薄力粉と砂糖を混ぜて、溶いた卵をさらに混ぜる。
ゆっくり牛乳を入れて混ぜ合わせていき、最後に油を入れ充分混ぜたら冷蔵庫に一時間ほど寝かせる。
「ココアかチョコレートはありますか?」
「ココアの粉ならあるが、ありゃ苦いぞ?」
「に……苦いものって、砂糖混ざってないものか。バターと砂糖と牛乳でチョコペーストにしよっかな」
「あとは、果物は何があるの?」
琥珀がチョコレートペーストを作っている間に、颯が果物を選別していく。
バナナに似たものと、少し酸っぱいがイチゴに似た果実。あとはコーンフレークを見つけた。
「少し遊びになるからコレも良さそう。どう? 琥珀」
「良いと思うよー」
なかなか混ざり合わないココアパウダーとバターに格闘していると、様子を見に信長がやってきた。
「琥珀さん、何か俺にも手伝えることはないですか?」
「えーっと、ないですかねー」
一瞬で否定された信長は、《がーん》という効果音が見えるような表情で固まってしまった。
「と言うのは冗談で、これちょっと混ぜてもらえませんか? バターとココアパウダーがしっかりと混ざり合ってペーストになるまでお願いしますね」
「は、はいっ!」
先ほどとは打って変わってしっぽが振り切れるのが見える様だ。
「琥珀ー、生クリーム泡立てていい?」
「いいよー。とろみがついたら砂糖入れるの忘れないでね」
三回に分けて入れてね。と一言伝えると琥珀は信長が丁寧に混ぜているチョコのペーストの様子を見る。いい具合に混ざっているように見えるので、信長と交代して熱くなるまで加熱する。

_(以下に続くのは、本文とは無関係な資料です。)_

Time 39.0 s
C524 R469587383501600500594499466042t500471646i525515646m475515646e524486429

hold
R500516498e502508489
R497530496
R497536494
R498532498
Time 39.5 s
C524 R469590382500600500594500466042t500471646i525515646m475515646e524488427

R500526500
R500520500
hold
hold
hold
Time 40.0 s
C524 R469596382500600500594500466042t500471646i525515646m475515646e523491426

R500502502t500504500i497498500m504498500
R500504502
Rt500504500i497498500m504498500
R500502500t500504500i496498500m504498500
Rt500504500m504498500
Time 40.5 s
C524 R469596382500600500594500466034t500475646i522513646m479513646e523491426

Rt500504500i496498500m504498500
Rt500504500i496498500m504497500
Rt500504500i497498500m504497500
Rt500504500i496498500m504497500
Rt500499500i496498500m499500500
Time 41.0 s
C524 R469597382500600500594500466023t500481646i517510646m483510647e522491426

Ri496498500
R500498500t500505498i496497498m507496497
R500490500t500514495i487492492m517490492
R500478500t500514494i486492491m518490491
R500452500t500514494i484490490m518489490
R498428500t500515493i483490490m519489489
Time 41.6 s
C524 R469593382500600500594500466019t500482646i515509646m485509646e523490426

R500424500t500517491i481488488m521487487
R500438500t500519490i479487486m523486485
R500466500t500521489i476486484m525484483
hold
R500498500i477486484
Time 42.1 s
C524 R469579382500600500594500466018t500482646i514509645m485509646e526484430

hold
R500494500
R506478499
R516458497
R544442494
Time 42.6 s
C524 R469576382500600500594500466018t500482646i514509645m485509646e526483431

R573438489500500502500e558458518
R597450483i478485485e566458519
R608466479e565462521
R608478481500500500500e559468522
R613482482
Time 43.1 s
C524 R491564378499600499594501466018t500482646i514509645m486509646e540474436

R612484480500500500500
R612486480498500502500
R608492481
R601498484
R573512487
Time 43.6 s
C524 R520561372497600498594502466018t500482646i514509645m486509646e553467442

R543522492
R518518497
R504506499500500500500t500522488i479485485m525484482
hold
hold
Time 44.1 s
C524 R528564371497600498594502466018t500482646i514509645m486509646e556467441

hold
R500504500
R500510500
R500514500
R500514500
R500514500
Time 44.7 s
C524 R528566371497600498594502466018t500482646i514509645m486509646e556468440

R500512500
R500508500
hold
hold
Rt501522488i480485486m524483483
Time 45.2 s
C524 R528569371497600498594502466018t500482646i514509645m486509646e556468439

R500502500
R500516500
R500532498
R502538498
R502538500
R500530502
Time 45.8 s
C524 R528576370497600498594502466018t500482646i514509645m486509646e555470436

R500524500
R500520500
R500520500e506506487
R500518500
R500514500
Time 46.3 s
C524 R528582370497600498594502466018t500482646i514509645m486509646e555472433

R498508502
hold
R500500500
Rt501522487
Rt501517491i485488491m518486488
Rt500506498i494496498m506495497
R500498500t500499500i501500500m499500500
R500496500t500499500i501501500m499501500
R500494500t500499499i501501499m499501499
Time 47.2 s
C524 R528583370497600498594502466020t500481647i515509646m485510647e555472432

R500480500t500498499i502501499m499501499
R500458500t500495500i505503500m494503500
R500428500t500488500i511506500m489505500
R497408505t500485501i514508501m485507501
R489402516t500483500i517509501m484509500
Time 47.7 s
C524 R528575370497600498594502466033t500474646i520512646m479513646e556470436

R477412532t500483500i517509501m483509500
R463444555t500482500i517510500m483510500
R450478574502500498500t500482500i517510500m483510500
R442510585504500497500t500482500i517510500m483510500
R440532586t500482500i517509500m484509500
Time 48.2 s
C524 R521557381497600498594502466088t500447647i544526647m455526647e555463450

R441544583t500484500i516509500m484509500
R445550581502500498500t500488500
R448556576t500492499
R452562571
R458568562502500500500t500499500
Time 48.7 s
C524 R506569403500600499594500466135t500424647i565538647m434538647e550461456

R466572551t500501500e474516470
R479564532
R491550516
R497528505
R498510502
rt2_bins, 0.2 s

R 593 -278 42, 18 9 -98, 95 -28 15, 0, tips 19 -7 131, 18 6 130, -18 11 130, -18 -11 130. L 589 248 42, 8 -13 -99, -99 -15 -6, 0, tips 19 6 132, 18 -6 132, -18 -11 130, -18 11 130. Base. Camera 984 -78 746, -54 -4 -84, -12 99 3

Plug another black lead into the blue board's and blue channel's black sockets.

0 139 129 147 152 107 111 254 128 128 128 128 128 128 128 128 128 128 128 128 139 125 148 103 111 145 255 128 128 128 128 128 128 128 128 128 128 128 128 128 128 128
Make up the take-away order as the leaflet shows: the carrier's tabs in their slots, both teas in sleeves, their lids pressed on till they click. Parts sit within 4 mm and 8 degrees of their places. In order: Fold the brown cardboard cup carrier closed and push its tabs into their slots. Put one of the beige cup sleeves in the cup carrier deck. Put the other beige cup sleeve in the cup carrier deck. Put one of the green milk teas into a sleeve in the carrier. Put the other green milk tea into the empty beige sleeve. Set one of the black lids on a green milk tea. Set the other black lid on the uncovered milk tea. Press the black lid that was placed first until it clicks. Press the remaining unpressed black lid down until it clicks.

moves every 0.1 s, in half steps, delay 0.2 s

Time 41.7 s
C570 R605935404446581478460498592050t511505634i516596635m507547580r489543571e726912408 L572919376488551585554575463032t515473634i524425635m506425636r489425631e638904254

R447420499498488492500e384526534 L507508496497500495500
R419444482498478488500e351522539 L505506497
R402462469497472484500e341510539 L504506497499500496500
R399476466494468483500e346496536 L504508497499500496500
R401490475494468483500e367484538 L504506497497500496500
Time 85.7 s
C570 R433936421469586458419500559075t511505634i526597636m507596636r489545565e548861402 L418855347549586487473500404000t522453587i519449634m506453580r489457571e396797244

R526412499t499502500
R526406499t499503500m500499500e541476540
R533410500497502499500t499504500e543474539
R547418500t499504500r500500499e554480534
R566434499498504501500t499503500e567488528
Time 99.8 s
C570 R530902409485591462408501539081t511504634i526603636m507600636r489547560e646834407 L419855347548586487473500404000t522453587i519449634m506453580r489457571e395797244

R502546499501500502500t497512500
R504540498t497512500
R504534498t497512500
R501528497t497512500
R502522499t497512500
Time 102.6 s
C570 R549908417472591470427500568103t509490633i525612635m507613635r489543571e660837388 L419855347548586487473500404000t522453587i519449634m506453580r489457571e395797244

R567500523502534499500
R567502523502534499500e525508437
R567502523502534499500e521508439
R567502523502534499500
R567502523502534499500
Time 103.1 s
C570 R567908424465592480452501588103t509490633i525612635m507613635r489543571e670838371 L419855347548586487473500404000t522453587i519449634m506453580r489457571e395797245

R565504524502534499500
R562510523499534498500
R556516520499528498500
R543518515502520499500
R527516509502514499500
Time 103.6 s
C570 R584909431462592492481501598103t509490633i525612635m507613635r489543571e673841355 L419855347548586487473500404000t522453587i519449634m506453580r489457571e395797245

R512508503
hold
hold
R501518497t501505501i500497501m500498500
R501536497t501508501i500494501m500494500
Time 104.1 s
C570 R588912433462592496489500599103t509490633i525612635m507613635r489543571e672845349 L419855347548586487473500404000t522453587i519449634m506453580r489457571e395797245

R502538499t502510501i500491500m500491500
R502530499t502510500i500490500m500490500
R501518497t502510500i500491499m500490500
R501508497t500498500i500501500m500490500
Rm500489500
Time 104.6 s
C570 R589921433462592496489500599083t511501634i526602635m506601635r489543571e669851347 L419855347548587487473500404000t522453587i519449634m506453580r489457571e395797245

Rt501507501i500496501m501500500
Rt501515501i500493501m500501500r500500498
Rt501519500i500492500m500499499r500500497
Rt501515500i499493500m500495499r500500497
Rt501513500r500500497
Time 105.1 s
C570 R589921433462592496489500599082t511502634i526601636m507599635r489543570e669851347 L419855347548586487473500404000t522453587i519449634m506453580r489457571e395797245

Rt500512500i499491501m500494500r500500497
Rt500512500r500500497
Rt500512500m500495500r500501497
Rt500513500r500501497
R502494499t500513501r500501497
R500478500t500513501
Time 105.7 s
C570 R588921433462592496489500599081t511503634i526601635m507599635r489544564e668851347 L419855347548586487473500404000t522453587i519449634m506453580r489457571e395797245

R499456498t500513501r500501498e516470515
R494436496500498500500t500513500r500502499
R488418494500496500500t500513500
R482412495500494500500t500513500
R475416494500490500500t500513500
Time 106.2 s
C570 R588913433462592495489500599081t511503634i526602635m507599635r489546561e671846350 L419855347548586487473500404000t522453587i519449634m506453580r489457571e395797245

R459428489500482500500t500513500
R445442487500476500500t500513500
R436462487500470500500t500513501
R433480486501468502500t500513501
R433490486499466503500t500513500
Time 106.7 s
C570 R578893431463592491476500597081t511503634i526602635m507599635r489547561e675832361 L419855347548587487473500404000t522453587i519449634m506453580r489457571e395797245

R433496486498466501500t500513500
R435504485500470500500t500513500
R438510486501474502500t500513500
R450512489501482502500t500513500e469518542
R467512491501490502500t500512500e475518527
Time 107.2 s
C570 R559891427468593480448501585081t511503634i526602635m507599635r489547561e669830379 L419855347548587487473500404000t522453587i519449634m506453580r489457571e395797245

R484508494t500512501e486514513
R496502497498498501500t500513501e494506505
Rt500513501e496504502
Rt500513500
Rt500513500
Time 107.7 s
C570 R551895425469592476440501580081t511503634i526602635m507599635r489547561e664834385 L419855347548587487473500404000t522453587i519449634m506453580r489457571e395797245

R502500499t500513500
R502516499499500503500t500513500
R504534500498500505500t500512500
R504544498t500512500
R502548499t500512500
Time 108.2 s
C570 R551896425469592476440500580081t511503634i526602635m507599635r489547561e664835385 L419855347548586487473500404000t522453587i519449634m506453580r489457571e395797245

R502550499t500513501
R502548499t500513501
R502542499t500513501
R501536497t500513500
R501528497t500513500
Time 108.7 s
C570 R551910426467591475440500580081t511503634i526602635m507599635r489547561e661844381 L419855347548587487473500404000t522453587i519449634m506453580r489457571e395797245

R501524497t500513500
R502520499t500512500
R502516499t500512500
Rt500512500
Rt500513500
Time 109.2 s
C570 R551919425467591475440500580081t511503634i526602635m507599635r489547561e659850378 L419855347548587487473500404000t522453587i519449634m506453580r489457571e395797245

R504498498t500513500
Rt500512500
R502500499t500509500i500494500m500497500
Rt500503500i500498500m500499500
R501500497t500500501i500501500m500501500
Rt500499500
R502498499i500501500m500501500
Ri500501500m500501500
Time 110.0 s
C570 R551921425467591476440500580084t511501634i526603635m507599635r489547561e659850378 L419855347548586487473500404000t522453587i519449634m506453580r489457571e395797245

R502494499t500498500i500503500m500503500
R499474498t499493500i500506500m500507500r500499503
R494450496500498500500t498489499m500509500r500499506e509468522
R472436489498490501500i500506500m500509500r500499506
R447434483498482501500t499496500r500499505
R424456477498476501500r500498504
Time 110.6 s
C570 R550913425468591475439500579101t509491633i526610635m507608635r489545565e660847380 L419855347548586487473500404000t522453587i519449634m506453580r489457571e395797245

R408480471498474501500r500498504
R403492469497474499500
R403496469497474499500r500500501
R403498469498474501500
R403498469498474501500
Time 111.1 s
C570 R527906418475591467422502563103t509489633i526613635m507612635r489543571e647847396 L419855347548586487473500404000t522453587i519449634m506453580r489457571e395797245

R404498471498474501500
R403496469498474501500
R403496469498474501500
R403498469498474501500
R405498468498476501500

焦げないように慎重に火にかけながら混ぜ続け、フードプロセッサがないのでここでもう牛乳と砂糖を加えある程度滑らかになるまでさらに混ぜ合わせる。
元々のココアパウダーが上質だったのか信長がバターと混ぜるのが上手かったのかかなりクリーミーでいいものが出来た。
「ここで、隠し味に少しだけ塩をいれまーす」
「塩なんて入れたら、甘さが消えたりしないんですか?」
「お塩を入れると、あら不思議。甘さが引き立ってより甘く感じるんですよ」
ふんふん、と上機嫌で一つまみチョコレートもどきに入れるともう少し混ぜて味見する。
本当はスプーンで味見するのが良いのだろうが、端っこに付いたものを指で少し掬って口に含む。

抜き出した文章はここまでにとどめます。